The one million mark: Farmer demand for post-harvest technology on the rise in Tanzania

AGRA President Dr. Agnes Kalibata with smallholder farmer, Mama Christina Metusala Mhema, at her maize storage facility

Anchored within the Partnership for Inclusive Agricultural Transformation in Africa (PIATA) led by AGRA, the Rockefeller Foundation, the Bill & Melinda Gates Foundation and USAID, the PIATA Tija Project promotes a shift to productive and profitable agriculture that creates food security and expanded economic opportunities.  

With a marked demand for improved seed, fertilizer and the adoption of good agricultural practices, farmers in Tanzania’s Southern Highlands are transitioning from subsistence practices to productive enterprises  that guarantee a commercial value beyond food security. However, smallholder farmers yearn for support through the provision of multiple services that promote both on- and off-farm activities and businesses through the provision of multiple services among them, input provision, production, storage and distribution, transportation, processing and marketing.

After attending a seminar organized by AGRA in 2018, Mama Christina Metusala Mhema needed no further persuasion to invest in farm inputs and post-harvest technologies. She owns an 8-acre (3.2 hectares) piece of land, most of it under maize. The harvest in the 2019 season was over and above her expectations, creating a demand for post-harvest storage solutions.

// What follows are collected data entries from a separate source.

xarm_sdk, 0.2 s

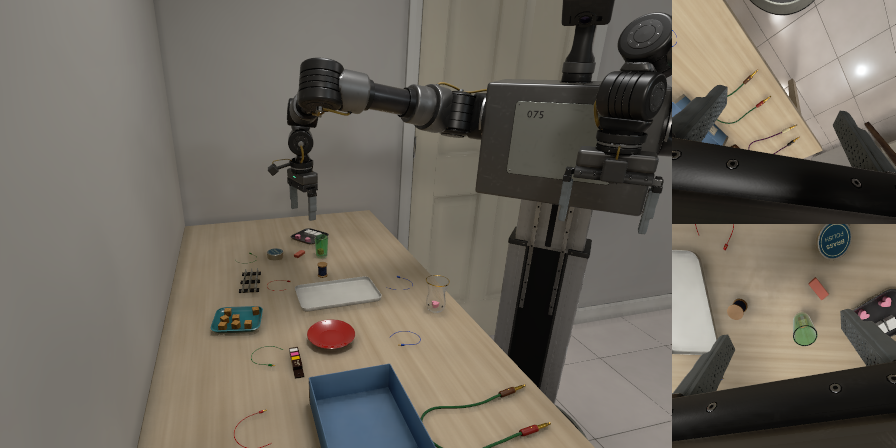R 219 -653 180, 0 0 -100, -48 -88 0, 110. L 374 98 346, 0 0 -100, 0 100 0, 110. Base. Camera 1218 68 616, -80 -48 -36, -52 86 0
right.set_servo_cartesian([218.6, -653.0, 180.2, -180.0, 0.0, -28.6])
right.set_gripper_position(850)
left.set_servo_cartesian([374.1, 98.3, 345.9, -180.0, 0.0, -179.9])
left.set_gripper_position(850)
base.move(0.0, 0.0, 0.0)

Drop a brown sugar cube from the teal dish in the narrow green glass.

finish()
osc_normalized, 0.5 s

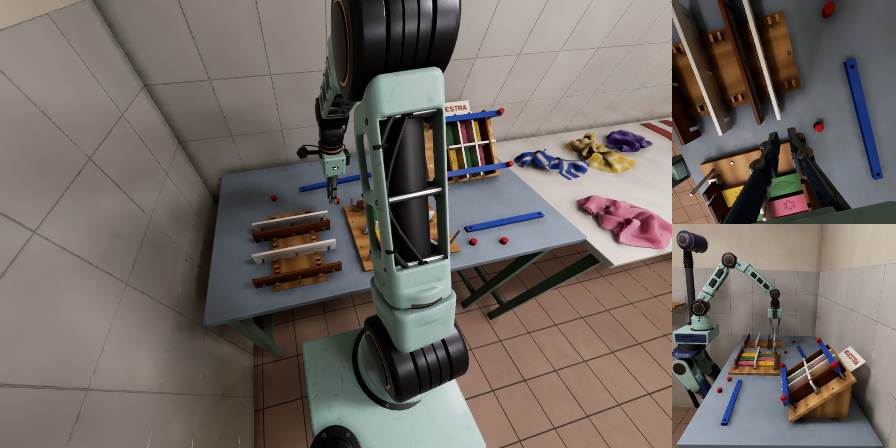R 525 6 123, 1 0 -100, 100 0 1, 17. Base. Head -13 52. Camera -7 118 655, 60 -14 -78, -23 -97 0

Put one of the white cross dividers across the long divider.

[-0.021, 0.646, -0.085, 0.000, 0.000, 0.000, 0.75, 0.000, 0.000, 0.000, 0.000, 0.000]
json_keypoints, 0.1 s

“My biggest challenge after meeting mine and my relative’s financial needs from the farm surplus was how to store the maize surplus,” recalls the widowed mother. “The PICS bags were in demand by farmers but many found the cost prohibitive.

In August 2019, when AGRA President Dr. Agnes Kalibata visited her home storage facility in Iringa, southern Tanzania, Mama Christina made a request to Dr. Kalibata to bring down the cost of post-harvest technologies like the PICS bag in order to encourage mass adoption by small-scale farmers like herself.

According to Mama Christina, PICS bags are the preferred storage method by nearly everyone in her village. “I wish I could store all my maize in them, but the cost is on the higher side at Tsh 5000 per piece, while the cost of the woven bag is as low as Tsh 1000, she says.

The acronym PICS stands for Purdue Improved Crop Storage. Developed in 2007 with support from the Bill and Melinda Gates Foundation, they were originally designed for storing cowpeas.  Today they are used to store maize, beans, and pulses.

Prof. Nuhu Hatibu, AGRA Regional Head (Tanzania, Uganda and Rwanda), says research has proved that overall, maize stored in pics bags shows no signs of deterioration unlike in the woven bags.

“PICS provides an airtight seal for long-term pest-free storage,” he adds. The bags are an effective alternative to chemical pesticides for stored grain. They consist of two liners of high-density polyethylene (HDPE) and an outer layer of woven polypropylene.

AGRA with support from the Rockefeller Foundation, first introduced three portable storage solutions in Iringa and Njombe in 2014 to mitigate post-harvest losses – these were cocoons, metal silos, and hermatic bags (PICS and AgroZ bags).

In the same year, Tanzania, especially the southern highlands registered a bumper harvest for maize and storage was a challenge. Huge consignments of maize were stored outside houses and in some cases even under trees.

The portable storage solutions were supported by AGRA to provide short term storage needs for smallholder farmers and both the private and public sectors were involved to make the program work at a commercial level for sustainability.

Some of the companies in Tanzania that partnered with AGRA at the time to manufacture modern storage bags included PeePee Tanzania Limited (PICS bags) and A to Z Textile Mills (Agro Z hermetic bags);

Mr. Ladislaus Ngingo, a senior official at PeePee Tanzania Limited, notes that notwistanding that PICS bags were new to the market, by the end of 2015, the company had sold about 300,000 pieces.

“The uptake by the end of 2017 had increased to a million bags within Tanzania. In 2018 we sold over a million bags and a further one million exports,” he notes. “The business is highly viable.”

In Iringa, the pricing has remained stable at Tsh 5000 due to the presence of established agro -dealers with established supply chains. In other regions, the bags sometimes are price even higher- at Tsh 6000 -Tsh 8000.

“The challenge is reaching the end-users at an affordable cost. Tanzania is geographically vast and the cost of supplying to remote villages is on the higher side,” he notes.  

Those who buy from the company at wholesale prices, use a great deal of time and money at before they reach the end-users, hence the high price passed on to smallholder farmers.

This can be solved by having more agro-dealers selling the item closer to the people.

“In Iringa Region, hermetic bags sales have been on a steady increase despite farmer demands for the prices to be reviewed downward notes Magreth Aidan Sanga, an agro-input dealer based in Iringa Town.